Он молча достал из баула своё альпинистское снаряжение, в несколько минут мастерски закрепил его на мне и отточенными движениями профессионала мёртвым узлом примотал страховочный трос куда-то к вентиляционной шахте. Я крепче прижал к себе букет и подошёл к краю крыши, Хохол в последний раз ругнулся, перекрестился, нажал на какой-то карабинчик, и я ощутил под собой бездну.

Вообще-то я не боюсь высоты. В советском детстве мы с приятелями развлекались тем, что прыгали с самых высоких ферм железнодорожного моста в Каракумский канал. Но когда в промозглой тьме, на высоте шестнадцатиэтажного дома, ледяной ветер выдувал из меня остатки алкогольного опьянения, мне, признаться, было не по себе. Меня мотало по стене, как простынку, а я мог страховаться только левой рукой и ногами – правой я крепко прижимал к себе букет, дабы не повредить его. Хорошо, что Иришка жила на самом верхнем этаже… Я улучил момент, оказавшись прямо напротив её окна, подёргал за трос, чтобы Хохол прекратил спускать меня ниже, и постучал в стекло костяшками замёрзших пальцев.
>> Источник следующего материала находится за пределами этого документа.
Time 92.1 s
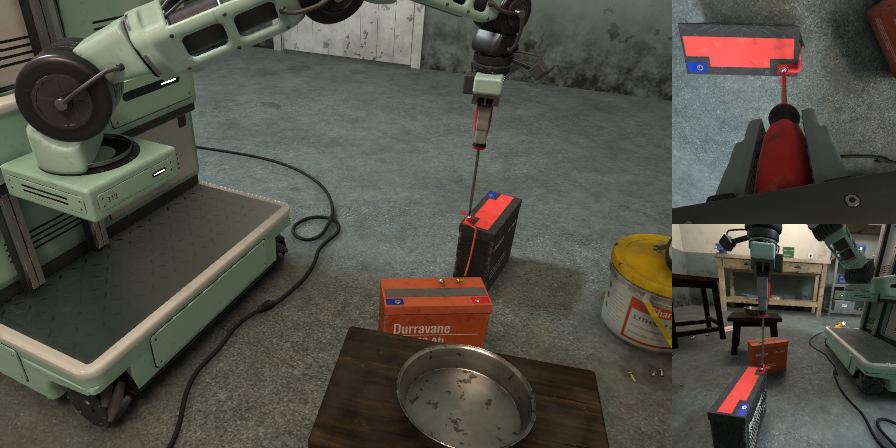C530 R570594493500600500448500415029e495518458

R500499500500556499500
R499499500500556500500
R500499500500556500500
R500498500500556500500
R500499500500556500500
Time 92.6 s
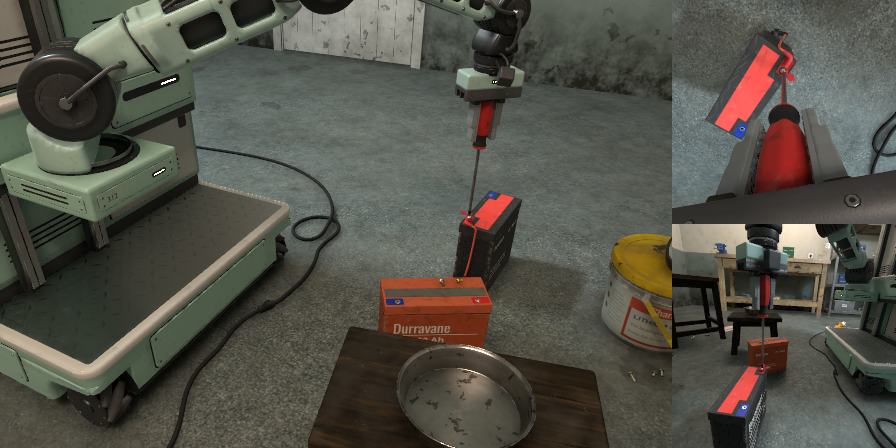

Естественно, она до полусмерти напугалась. Ещё бы – ночной стук в окно супружеской спальни, расположенной на шестнадцатом этаже, способен ввести в столбняк кого угодно. Но Иришка, надо отдать ей должное, долго не тупила – она распахнула окно и, всхлипнув: «Женька, ну разве так можно!», бросилась меня обнимать, согревая дыханием мой окоченевший организм. Я с трудом освободился от снаряжения, дёрнул за трос, и хохловская сбруя канула в завывающей, туго хлещущей струями воды тьме.

Наезд

Впервые проснувшись рядом со мной, Ирка первым делом собрала разбросанные по полу розы и сложила их в наполненную водой ванну. И только после этого предложила мне завтрак. Ох уж эти женщины… А через несколько дней наступил День города.

Мы гуляли с Иркой по центру, пили мозельское вино прямо из горлышка бутылки – тогда ещё на массовых гуляниях разрешали продавать алкоголь в стеклянной таре – катались по наводнённой народом Тверской в запряжённой тройкой лошадей карете, и я чувствовал себя самым счастливым человеком на свете. Дима, как всегда, был в командировке, но вот-вот должен был вернуться, поэтому после гуляний я возвращался спать домой, предварительно поцеловав Ирку у её двери. Подошёл к своему подъезду, докурил сигарету и только тогда уже краем глаза вдруг заметил метнувшиеся в мою сторону три тени. В мозгу вдруг вспыхнуло разноцветным фейерверком, в голове раздался хруст, ноги подкосились, а глаза моментально залило ручьями крови. «Бутылкой врезали, сволочи», – успел подумать я, падая лицом в жухлую листву, которой был засыпан околоподъездный газон. Бутылку мне о голову уже разбивали, было это в девяносто первом году в Самарской области, так что ощущения были узнаваемы… Тени выросли совсем рядом, раздался скверный мат, и меня начали беспощадно пинать ногами.